Interestingly, the improvements resulted in around 3 times faster code than the initial approach for 10,000 vectors and the dimension size of 10,000 shown in Sect. 3.1. This is supported by the results shown in Figs. 3 and 4 in which execution times for very small first vector data size are considerably larger. Then the other optimizations contributed to additional gains.

Fig. 9
figure 9

Host only and mic only—execution time (s) versus number of computing threads, 10,000 vectors, dim_size = 10 , 000, dynamic batch adjustment, batch_size_threshold = 78

Fig. 10
figure 10

host only and mic only—speed-up versus number of computing threads, 10,000 vectors, dim_size = 10 , 000, dynamic batch adjustment, batch_size_threshold = 78

Finally, the optimized code was tested for various configurations on the host (2 CPUs), Xeon Phi in the native mode (without copying from/to the host) as well as in hybrid environments using 2 host CPUs and 1 or 2 Xeon Phi cards. In the latter configuration \(20+20\) logical processors on the host and 480 logical processors on the Xeon Phi cards are available. From the results shown in Fig. 11 it can be seen that for various combinations of the number of vectors and dimension sizes, codes scale well with a very visible improvement in execution times between configurations.

Fig. 11
figure 11

Execution times for various configurations, dynamic batch size batch_size_threshold = 78, second vector batch size\(\,=\,100\), first vector batch size\(\,=\,2000\)

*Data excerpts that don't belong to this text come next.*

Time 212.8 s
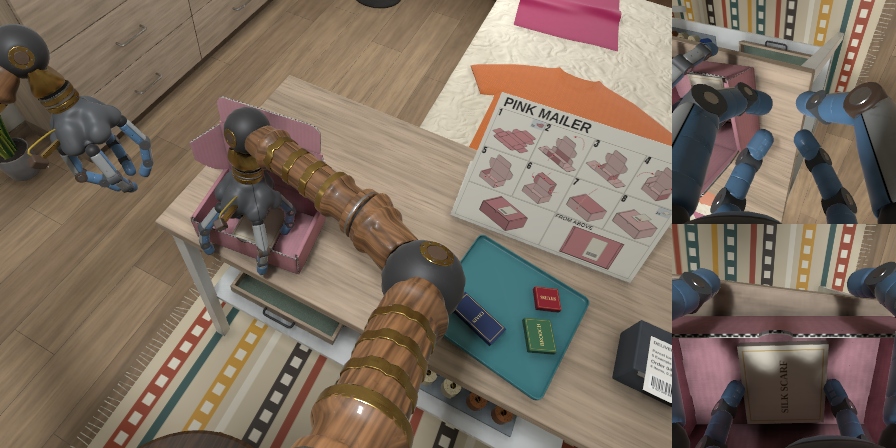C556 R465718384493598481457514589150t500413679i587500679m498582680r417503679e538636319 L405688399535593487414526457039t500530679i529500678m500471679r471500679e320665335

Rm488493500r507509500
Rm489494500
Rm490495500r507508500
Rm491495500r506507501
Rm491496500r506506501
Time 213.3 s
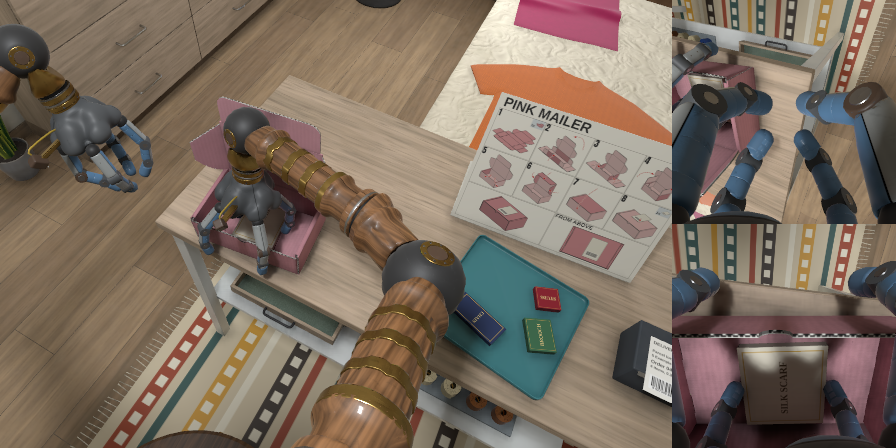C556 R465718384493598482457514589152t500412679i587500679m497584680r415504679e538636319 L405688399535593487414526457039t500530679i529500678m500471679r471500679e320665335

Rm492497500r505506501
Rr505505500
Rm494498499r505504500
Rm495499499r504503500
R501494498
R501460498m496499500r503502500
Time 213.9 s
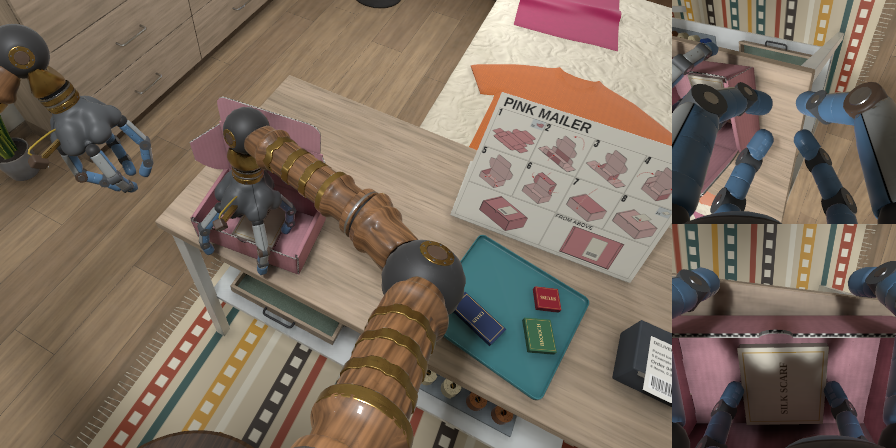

Furthermore, we performed scalability tests across configurations for a modified code which finds pairs of vectors for which similarity exceeds a certain threshold of 0.86 of the maximum similarity for the previous runs. Specifically, after the tiled loop that for a given first vector goes through a second vector, there is a conditional cutting off further computations after the threshold has been achieved. Such version is more difficult to balance as various vectors may require various computational times. As shown in Fig. 12, compared to previous results, this version still scales well through the configurations up to the host and 2 Xeon Phi cards. Results for various affinities on the Xeon Phi are shown in Fig. 7.

Fig. 12
figure 12

Execution times for all pairs and all pairs exceeding threshold, dynamic batch size batch_size_threshold = 78, second vector batch size\(\,=\,100\), first vector batch size\(\,=\,2000\)

4 Summary and Future Work

In the paper, parallelization of computing similarity measures between large vectors with OpenMP was benchmarked and optimized in a hybrid Intel Xeon/Xeon Phi system. Various optimizations were tested for performance in a real hybrid environment with multicore CPUs and Intel Xeon Phi coprocessors. Specifically, these included partitioning vectors into batches of size variable in time, testing for various thread affinities on Xeon Phi, overlapping computations and communication and Xeon Phi specific settings. Optimizations were presented for load balancing, loop tiling etc. Scalability of the code was demonstrated from Intel Xeon Phi only or host only environments to hybrid host \(+\) 1x Xeon Phi and host \(+\) 2x Xeon Phi cards. Future work includes tackling more advanced versions of the all pair search algorithms for which similarity values exceed a given threshold on the hybrid system. Additionally, we are going to incorporate and test Intel Xeon Phi coprocessors in KernelHive [33]—a system for parallelization of computations among heterogeneous clusters with CPUs and GPUs.